Farhan juga menyoroti ketimpangan pengelolaan antara kawasan yang memiliki pengelola seperti perumahan dan kawasan industri, dengan area permukiman padat seperti kampung atau RW yang belum memiliki sistem pengelolaan yang jelas.
Untuk menjawab tantangan ini, Pemkot Bandung mendorong pembentukan Unit Pelaksana Teknis Daerah (UPTD) di bawah Dinas Lingkungan Hidup (DLH).
“UPTD harus dibentuk dan diperkuat agar menjadi operator teknis dalam pelaksanaan penanganan sampah secara berkelanjutan,” katanya.
Terkait teknologi, Farhan menjelaskan bahwa Kota Bandung telah memulai penerapan pengolahan sampah berbasis Reduce-Reuse-Recycle (TPS3R) di berbagai wilayah.
Langkah ini merupakan bagian dari upaya membangun Kawasan Bebas Sampah (KBS) yang lebih efisien dan berkelanjutan.
Ia menambahkan, upaya pengelolaan sampah tak bisa dilakukan oleh pemerintah semata. Kolaborasi dengan sektor swasta, investor, dan lembaga lainnya sangat penting untuk menciptakan sistem yang inovatif.
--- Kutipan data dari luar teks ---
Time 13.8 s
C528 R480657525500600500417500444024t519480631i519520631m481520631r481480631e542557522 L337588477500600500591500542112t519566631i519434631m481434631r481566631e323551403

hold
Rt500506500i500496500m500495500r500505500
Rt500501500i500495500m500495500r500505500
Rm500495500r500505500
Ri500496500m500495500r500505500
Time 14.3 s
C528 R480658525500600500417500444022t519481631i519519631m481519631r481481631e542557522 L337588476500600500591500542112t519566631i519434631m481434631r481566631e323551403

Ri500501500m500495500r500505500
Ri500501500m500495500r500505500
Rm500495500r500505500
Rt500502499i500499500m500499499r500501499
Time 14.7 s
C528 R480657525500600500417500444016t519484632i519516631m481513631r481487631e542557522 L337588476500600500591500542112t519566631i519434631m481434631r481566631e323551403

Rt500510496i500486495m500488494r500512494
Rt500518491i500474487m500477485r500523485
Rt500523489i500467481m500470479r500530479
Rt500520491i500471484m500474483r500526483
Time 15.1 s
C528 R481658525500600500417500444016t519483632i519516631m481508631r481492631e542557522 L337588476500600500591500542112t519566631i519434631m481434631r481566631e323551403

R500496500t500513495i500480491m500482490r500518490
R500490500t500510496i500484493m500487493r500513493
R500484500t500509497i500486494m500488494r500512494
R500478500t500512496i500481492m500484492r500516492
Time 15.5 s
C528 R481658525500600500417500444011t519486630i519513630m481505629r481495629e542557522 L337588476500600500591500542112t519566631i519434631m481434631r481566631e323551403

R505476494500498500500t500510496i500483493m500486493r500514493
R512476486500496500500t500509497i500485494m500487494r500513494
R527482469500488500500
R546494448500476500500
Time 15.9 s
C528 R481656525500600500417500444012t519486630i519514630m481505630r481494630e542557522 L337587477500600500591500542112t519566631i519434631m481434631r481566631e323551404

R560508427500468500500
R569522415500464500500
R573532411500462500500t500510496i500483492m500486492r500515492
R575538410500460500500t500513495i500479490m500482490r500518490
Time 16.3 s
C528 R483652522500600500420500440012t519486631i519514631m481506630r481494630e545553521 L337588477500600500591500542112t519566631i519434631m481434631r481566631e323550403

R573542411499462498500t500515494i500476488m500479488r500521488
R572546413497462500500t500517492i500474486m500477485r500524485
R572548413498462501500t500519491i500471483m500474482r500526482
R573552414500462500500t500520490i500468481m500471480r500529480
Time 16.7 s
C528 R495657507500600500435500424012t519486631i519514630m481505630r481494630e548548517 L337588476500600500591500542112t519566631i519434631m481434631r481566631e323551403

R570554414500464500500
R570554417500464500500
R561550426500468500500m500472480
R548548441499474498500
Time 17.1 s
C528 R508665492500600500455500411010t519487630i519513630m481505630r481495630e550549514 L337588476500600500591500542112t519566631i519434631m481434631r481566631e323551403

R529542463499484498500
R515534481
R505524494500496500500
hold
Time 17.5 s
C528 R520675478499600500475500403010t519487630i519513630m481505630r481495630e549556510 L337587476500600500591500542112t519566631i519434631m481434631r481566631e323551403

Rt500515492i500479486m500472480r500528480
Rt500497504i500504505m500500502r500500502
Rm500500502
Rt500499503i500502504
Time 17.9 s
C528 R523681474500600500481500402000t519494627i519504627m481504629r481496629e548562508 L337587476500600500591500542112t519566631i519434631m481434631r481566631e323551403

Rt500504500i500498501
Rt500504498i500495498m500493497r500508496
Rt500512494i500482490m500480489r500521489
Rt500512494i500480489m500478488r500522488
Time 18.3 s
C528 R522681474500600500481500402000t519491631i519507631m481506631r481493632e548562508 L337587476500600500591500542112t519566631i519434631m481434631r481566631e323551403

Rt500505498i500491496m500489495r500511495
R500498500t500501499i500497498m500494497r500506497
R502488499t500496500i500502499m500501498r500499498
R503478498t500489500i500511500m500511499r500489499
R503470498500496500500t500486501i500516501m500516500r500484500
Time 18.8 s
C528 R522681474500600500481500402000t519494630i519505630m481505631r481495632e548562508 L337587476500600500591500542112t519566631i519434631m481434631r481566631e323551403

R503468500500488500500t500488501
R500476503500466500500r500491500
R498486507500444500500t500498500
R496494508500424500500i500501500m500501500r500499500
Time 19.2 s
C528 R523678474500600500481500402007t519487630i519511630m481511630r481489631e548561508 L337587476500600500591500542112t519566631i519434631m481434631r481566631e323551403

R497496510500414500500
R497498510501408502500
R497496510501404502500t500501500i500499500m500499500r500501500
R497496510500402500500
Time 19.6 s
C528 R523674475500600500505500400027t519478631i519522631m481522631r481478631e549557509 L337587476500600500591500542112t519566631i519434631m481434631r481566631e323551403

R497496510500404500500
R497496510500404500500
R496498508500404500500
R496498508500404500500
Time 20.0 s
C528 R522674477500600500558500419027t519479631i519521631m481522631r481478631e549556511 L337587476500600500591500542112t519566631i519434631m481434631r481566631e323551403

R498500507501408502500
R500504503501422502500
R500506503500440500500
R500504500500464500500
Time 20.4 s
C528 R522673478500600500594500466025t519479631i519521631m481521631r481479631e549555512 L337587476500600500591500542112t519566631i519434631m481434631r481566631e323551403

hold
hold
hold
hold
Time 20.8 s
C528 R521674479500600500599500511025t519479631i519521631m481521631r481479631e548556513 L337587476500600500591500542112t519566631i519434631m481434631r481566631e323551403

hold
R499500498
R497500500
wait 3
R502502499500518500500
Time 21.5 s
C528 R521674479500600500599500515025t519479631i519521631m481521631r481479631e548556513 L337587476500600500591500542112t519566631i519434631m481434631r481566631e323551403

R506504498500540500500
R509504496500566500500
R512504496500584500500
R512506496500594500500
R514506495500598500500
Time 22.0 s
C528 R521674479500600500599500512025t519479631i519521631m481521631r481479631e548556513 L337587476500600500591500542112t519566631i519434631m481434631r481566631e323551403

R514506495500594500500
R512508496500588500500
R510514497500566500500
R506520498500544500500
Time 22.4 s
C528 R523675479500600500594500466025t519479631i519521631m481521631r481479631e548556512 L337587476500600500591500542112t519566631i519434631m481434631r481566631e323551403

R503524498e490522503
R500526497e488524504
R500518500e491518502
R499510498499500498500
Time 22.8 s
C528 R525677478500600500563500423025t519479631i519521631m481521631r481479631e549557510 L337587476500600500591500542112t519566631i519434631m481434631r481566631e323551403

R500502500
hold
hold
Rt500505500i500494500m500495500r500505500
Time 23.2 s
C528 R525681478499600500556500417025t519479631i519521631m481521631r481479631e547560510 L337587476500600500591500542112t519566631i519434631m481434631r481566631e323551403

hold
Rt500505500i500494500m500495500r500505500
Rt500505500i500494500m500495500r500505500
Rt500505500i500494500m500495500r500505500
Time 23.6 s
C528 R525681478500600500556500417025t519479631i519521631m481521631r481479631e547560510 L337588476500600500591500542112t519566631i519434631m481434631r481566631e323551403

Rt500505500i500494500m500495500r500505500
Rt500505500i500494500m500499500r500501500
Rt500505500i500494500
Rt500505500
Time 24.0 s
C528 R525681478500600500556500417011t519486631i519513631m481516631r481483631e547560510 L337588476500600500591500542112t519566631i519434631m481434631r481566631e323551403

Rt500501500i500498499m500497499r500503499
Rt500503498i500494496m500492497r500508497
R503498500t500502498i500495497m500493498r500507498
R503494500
“Pemerintah Kota Bandung membuka ruang kerja sama dengan investor untuk mendukung inovasi pengelolaan sampah. Mereka memiliki fleksibilitas dan keleluasaan dalam mengadopsi teknologi yang sesuai,” jelasnya.
Selain itu, keterlibatan Tentara Nasional Indonesia Angkatan Darat (TNI AD) juga menjadi bagian penting dalam penguatan penanganan lingkungan.
“Kerja sama dengan TNI AD bukan sekadar simbolik, tapi operasional. Ini menunjukkan bahwa semua sektor bersatu untuk mencari solusi,” tambah Farhan.
Dalam hal pendanaan, Farhan menyebutkan bahwa skema kerja sama dengan swasta memungkinkan penyediaan infrastruktur dilakukan sepenuhnya oleh pihak ketiga, sedangkan pemerintah hanya menyediakan insentif berupa tipping fee sesuai regulasi.
“Dengan model kerja sama seperti ini, kami berharap akan lahir sistem pengelolaan sampah yang tidak hanya efektif tetapi juga efisien secara pembiayaan,” ujarnya.
Farhan menutup pernyataannya dengan harapan besar terhadap sinergi yang sedang dibangun.
“Mudah-mudahan kolaborasi ini bisa menjadi solusi jangka panjang dan memberi dampak signifikan, tidak hanya bagi Kota Bandung, tapi juga bagi kelestarian Sungai Citarum yang kita cintai bersama,” pungkasnya.